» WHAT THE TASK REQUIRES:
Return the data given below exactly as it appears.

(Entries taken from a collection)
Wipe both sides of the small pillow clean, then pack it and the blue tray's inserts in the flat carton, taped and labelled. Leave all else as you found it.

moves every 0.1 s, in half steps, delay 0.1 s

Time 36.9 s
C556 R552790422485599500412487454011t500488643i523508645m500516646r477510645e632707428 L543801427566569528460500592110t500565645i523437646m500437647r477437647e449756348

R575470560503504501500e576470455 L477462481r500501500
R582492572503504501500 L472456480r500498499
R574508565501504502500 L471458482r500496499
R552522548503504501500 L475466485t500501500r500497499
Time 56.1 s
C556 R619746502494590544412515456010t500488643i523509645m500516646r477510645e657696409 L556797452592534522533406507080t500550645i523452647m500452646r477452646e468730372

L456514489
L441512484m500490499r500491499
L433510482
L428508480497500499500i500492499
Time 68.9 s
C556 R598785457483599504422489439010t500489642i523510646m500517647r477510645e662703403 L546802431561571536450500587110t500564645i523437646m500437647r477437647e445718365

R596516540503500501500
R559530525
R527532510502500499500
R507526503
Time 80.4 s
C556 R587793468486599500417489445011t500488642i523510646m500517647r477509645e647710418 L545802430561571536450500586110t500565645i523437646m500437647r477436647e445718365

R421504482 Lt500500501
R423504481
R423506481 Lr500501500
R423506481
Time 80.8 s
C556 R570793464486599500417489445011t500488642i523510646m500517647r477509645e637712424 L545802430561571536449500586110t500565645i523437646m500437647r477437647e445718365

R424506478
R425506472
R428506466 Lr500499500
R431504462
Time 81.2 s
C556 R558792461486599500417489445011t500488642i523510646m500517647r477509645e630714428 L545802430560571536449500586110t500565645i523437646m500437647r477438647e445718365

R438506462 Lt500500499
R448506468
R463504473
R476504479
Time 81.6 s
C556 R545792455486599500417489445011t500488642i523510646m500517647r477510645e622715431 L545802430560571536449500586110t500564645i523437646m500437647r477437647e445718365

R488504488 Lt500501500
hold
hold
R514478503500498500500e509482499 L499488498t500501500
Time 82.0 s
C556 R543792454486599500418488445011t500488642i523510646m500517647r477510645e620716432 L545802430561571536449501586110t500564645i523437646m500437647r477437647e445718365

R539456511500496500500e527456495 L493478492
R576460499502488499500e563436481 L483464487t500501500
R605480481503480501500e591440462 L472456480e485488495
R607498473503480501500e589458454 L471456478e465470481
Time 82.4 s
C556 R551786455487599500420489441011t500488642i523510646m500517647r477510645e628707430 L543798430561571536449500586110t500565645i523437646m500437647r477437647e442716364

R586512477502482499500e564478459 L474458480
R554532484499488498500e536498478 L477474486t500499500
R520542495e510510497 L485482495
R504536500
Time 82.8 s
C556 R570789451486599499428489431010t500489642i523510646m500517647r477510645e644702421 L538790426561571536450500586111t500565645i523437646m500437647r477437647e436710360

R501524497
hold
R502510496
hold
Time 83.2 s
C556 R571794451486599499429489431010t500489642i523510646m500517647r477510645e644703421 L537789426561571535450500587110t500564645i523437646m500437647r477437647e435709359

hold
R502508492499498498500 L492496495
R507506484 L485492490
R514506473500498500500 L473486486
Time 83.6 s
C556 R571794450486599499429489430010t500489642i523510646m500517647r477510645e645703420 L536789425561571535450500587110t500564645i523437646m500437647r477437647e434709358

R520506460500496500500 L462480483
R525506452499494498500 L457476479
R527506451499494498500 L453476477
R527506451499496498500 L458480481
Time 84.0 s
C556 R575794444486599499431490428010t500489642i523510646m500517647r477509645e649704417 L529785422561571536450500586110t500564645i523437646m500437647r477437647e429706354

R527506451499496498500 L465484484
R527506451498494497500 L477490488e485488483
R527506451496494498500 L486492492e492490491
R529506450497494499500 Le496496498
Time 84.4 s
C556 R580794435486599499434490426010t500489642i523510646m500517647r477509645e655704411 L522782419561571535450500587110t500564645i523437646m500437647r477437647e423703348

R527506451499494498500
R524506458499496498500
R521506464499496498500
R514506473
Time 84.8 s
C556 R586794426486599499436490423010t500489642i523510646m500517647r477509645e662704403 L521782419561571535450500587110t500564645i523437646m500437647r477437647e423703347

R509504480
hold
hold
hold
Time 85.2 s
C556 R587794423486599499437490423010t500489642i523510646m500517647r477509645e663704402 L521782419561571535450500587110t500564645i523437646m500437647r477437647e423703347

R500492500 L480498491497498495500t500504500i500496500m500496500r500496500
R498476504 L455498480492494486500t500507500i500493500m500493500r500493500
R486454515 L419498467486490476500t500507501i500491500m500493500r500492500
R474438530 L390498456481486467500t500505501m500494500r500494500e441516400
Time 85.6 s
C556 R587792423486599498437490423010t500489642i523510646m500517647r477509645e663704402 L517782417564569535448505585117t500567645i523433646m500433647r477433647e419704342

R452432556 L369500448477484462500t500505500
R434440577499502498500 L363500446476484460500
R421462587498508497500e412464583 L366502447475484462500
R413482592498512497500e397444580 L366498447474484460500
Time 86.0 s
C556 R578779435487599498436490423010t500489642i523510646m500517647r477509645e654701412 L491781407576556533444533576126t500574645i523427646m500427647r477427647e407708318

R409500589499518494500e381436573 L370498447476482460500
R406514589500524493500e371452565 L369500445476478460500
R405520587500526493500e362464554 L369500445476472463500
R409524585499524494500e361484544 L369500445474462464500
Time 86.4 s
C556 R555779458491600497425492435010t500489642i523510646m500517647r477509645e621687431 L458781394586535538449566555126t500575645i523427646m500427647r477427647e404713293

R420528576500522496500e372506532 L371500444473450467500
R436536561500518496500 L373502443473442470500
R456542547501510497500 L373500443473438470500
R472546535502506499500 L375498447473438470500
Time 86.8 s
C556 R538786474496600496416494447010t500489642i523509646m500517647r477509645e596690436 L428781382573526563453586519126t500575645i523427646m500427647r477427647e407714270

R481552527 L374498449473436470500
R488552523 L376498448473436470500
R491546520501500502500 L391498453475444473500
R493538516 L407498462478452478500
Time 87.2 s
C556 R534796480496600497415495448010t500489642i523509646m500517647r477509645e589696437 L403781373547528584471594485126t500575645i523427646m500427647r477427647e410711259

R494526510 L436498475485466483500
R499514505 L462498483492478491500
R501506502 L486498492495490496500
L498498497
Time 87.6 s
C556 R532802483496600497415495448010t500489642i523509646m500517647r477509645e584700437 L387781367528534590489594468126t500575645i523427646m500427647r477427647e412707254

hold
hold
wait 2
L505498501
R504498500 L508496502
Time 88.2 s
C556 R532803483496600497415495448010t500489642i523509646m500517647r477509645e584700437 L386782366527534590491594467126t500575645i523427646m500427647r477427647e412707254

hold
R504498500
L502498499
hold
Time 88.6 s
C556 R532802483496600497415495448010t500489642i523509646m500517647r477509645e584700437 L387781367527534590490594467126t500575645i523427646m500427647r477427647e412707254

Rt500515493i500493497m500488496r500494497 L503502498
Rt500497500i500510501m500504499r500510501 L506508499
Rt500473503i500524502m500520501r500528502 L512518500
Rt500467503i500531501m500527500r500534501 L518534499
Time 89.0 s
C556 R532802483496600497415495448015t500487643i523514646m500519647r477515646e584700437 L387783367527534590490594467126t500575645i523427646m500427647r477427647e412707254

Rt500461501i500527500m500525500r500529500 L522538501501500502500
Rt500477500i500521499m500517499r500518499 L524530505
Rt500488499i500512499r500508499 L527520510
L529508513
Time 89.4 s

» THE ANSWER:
Wipe both sides of the small pillow clean, then pack it and the blue tray's inserts in the flat carton, taped and labelled. Leave all else as you found it.

moves every 0.1 s, in half steps, delay 0.1 s

Time 36.9 s
C556 R552790422485599500412487454011t500488643i523508645m500516646r477510645e632707428 L543801427566569528460500592110t500565645i523437646m500437647r477437647e449756348

R575470560503504501500e576470455 L477462481r500501500
R582492572503504501500 L472456480r500498499
R574508565501504502500 L471458482r500496499
R552522548503504501500 L475466485t500501500r500497499
Time 56.1 s
C556 R619746502494590544412515456010t500488643i523509645m500516646r477510645e657696409 L556797452592534522533406507080t500550645i523452647m500452646r477452646e468730372

L456514489
L441512484m500490499r500491499
L433510482
L428508480497500499500i500492499
Time 68.9 s
C556 R598785457483599504422489439010t500489642i523510646m500517647r477510645e662703403 L546802431561571536450500587110t500564645i523437646m500437647r477437647e445718365

R596516540503500501500
R559530525
R527532510502500499500
R507526503
Time 80.4 s
C556 R587793468486599500417489445011t500488642i523510646m500517647r477509645e647710418 L545802430561571536450500586110t500565645i523437646m500437647r477436647e445718365

R421504482 Lt500500501
R423504481
R423506481 Lr500501500
R423506481
Time 80.8 s
C556 R570793464486599500417489445011t500488642i523510646m500517647r477509645e637712424 L545802430561571536449500586110t500565645i523437646m500437647r477437647e445718365

R424506478
R425506472
R428506466 Lr500499500
R431504462
Time 81.2 s
C556 R558792461486599500417489445011t500488642i523510646m500517647r477509645e630714428 L545802430560571536449500586110t500565645i523437646m500437647r477438647e445718365

R438506462 Lt500500499
R448506468
R463504473
R476504479
Time 81.6 s
C556 R545792455486599500417489445011t500488642i523510646m500517647r477510645e622715431 L545802430560571536449500586110t500564645i523437646m500437647r477437647e445718365

R488504488 Lt500501500
hold
hold
R514478503500498500500e509482499 L499488498t500501500
Time 82.0 s
C556 R543792454486599500418488445011t500488642i523510646m500517647r477510645e620716432 L545802430561571536449501586110t500564645i523437646m500437647r477437647e445718365

R539456511500496500500e527456495 L493478492
R576460499502488499500e563436481 L483464487t500501500
R605480481503480501500e591440462 L472456480e485488495
R607498473503480501500e589458454 L471456478e465470481
Time 82.4 s
C556 R551786455487599500420489441011t500488642i523510646m500517647r477510645e628707430 L543798430561571536449500586110t500565645i523437646m500437647r477437647e442716364

R586512477502482499500e564478459 L474458480
R554532484499488498500e536498478 L477474486t500499500
R520542495e510510497 L485482495
R504536500
Time 82.8 s
C556 R570789451486599499428489431010t500489642i523510646m500517647r477510645e644702421 L538790426561571536450500586111t500565645i523437646m500437647r477437647e436710360

R501524497
hold
R502510496
hold
Time 83.2 s
C556 R571794451486599499429489431010t500489642i523510646m500517647r477510645e644703421 L537789426561571535450500587110t500564645i523437646m500437647r477437647e435709359

hold
R502508492499498498500 L492496495
R507506484 L485492490
R514506473500498500500 L473486486
Time 83.6 s
C556 R571794450486599499429489430010t500489642i523510646m500517647r477510645e645703420 L536789425561571535450500587110t500564645i523437646m500437647r477437647e434709358

R520506460500496500500 L462480483
R525506452499494498500 L457476479
R527506451499494498500 L453476477
R527506451499496498500 L458480481
Time 84.0 s
C556 R575794444486599499431490428010t500489642i523510646m500517647r477509645e649704417 L529785422561571536450500586110t500564645i523437646m500437647r477437647e429706354

R527506451499496498500 L465484484
R527506451498494497500 L477490488e485488483
R527506451496494498500 L486492492e492490491
R529506450497494499500 Le496496498
Time 84.4 s
C556 R580794435486599499434490426010t500489642i523510646m500517647r477509645e655704411 L522782419561571535450500587110t500564645i523437646m500437647r477437647e423703348

R527506451499494498500
R524506458499496498500
R521506464499496498500
R514506473
Time 84.8 s
C556 R586794426486599499436490423010t500489642i523510646m500517647r477509645e662704403 L521782419561571535450500587110t500564645i523437646m500437647r477437647e423703347

R509504480
hold
hold
hold
Time 85.2 s
C556 R587794423486599499437490423010t500489642i523510646m500517647r477509645e663704402 L521782419561571535450500587110t500564645i523437646m500437647r477437647e423703347

R500492500 L480498491497498495500t500504500i500496500m500496500r500496500
R498476504 L455498480492494486500t500507500i500493500m500493500r500493500
R486454515 L419498467486490476500t500507501i500491500m500493500r500492500
R474438530 L390498456481486467500t500505501m500494500r500494500e441516400
Time 85.6 s
C556 R587792423486599498437490423010t500489642i523510646m500517647r477509645e663704402 L517782417564569535448505585117t500567645i523433646m500433647r477433647e419704342

R452432556 L369500448477484462500t500505500
R434440577499502498500 L363500446476484460500
R421462587498508497500e412464583 L366502447475484462500
R413482592498512497500e397444580 L366498447474484460500
Time 86.0 s
C556 R578779435487599498436490423010t500489642i523510646m500517647r477509645e654701412 L491781407576556533444533576126t500574645i523427646m500427647r477427647e407708318

R409500589499518494500e381436573 L370498447476482460500
R406514589500524493500e371452565 L369500445476478460500
R405520587500526493500e362464554 L369500445476472463500
R409524585499524494500e361484544 L369500445474462464500
Time 86.4 s
C556 R555779458491600497425492435010t500489642i523510646m500517647r477509645e621687431 L458781394586535538449566555126t500575645i523427646m500427647r477427647e404713293

R420528576500522496500e372506532 L371500444473450467500
R436536561500518496500 L373502443473442470500
R456542547501510497500 L373500443473438470500
R472546535502506499500 L375498447473438470500
Time 86.8 s
C556 R538786474496600496416494447010t500489642i523509646m500517647r477509645e596690436 L428781382573526563453586519126t500575645i523427646m500427647r477427647e407714270

R481552527 L374498449473436470500
R488552523 L376498448473436470500
R491546520501500502500 L391498453475444473500
R493538516 L407498462478452478500
Time 87.2 s
C556 R534796480496600497415495448010t500489642i523509646m500517647r477509645e589696437 L403781373547528584471594485126t500575645i523427646m500427647r477427647e410711259

R494526510 L436498475485466483500
R499514505 L462498483492478491500
R501506502 L486498492495490496500
L498498497
Time 87.6 s
C556 R532802483496600497415495448010t500489642i523509646m500517647r477509645e584700437 L387781367528534590489594468126t500575645i523427646m500427647r477427647e412707254

hold
hold
wait 2
L505498501
R504498500 L508496502
Time 88.2 s
C556 R532803483496600497415495448010t500489642i523509646m500517647r477509645e584700437 L386782366527534590491594467126t500575645i523427646m500427647r477427647e412707254

hold
R504498500
L502498499
hold
Time 88.6 s
C556 R532802483496600497415495448010t500489642i523509646m500517647r477509645e584700437 L387781367527534590490594467126t500575645i523427646m500427647r477427647e412707254

Rt500515493i500493497m500488496r500494497 L503502498
Rt500497500i500510501m500504499r500510501 L506508499
Rt500473503i500524502m500520501r500528502 L512518500
Rt500467503i500531501m500527500r500534501 L518534499
Time 89.0 s
C556 R532802483496600497415495448015t500487643i523514646m500519647r477515646e584700437 L387783367527534590490594467126t500575645i523427646m500427647r477427647e412707254

Rt500461501i500527500m500525500r500529500 L522538501501500502500
Rt500477500i500521499m500517499r500518499 L524530505
Rt500488499i500512499r500508499 L527520510
L529508513
Time 89.4 s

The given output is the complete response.